MTU "caching"

Hi all,
I’m experimenting how various MTU sizes are managed by my network provider (MPLS).
I picked-up a generic routerboard device, connected to one of my branch offices and tried to ping a remote destination using 1501 bytes with DF bit set.
As supposed, local provider’s router rejects such packets.

The “strange” issue is that ONLY the first icmp is sent to the router and then refused.
Subsequents ICMPs don’t even leave the MK device: it’s MK itself to reply that “fragmentation is needed but DF set”

If I change routerboard’s IP address (it’s dynamic, so I just do a release/renew) , then again first ping is sent to router, while others never leave out the router.
It seems to me that mikrotik (or just the PING utility) has some “MTU cache” table checked even before sending out packets. Such cache gets cleared when IP stack is reloaded.
The question is: does it make sense? Is there a way to “see” such table and to force discard?
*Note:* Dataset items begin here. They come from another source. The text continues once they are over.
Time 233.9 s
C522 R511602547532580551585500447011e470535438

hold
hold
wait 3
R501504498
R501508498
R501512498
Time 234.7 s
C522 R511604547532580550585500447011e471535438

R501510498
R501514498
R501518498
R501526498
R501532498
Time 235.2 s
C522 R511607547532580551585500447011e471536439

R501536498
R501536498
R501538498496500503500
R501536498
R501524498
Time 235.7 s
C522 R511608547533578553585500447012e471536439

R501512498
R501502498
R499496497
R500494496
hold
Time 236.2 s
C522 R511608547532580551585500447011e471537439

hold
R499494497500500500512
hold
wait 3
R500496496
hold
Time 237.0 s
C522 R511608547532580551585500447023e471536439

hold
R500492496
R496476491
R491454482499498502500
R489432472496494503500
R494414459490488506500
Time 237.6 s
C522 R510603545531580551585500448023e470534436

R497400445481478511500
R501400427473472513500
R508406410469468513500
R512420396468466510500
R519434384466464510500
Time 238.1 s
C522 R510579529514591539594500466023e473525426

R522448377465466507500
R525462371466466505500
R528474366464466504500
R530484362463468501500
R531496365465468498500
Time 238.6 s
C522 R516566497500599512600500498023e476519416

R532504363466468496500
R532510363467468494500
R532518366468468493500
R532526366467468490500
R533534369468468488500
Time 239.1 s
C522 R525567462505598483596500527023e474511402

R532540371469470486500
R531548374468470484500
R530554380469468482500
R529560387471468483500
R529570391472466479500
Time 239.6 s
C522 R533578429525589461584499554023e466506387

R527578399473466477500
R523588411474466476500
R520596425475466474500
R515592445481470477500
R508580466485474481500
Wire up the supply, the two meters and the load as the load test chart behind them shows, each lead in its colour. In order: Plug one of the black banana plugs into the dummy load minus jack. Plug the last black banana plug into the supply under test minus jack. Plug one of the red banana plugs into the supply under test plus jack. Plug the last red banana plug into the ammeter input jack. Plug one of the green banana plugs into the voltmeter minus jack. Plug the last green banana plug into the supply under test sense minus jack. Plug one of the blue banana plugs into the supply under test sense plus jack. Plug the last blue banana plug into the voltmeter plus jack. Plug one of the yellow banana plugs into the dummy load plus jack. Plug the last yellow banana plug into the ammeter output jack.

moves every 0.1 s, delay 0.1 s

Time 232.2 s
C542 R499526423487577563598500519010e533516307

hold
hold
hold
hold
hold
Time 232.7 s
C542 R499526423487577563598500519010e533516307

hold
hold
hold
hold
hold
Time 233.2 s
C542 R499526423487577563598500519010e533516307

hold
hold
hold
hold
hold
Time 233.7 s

Is it hard-coded into OS or it’s just a matter of PING util?

Is any one out there who knows how this works?
TIA

Routerboard has a linux kernel version 3 underlying it.

I don’t really remember if linux was having the same behaviour now than then (a few things around route caching have changed), but the current behaviour is:

    • linux does path MTU discovery as needed (on receipt of ICMP fragmentation needed messages typically).
  • typically TCP packets are sent with DF bit set, so they trigger “fragmentation needed” messages early
  • for UDP it depends on how the socket was created
  • the results are cached during ~10 minutes. Can be seen in $ ip route get $ADDRESS, if the output ends with something like “cache expires 589sec mtu 1404”

Routerboard does not offer much information about route cache (see /ip route cache print or /ip route check $ADDRESS) so I don’t think it can be easily found out, but I’m not really expert here.

That is correct, this information is stored in the route cache.
Current Linux kernel does not have that anymore, so this behavior is going to change when/if RouterOS v7 is released.

Thanks both for your answer, they confirm what I experienced.
This evening will try @home with my linux machines.

P.S.
pe1chl is it your site pe1chl.nl.eu.org

Yes this is one of my systems with a small number of files on it.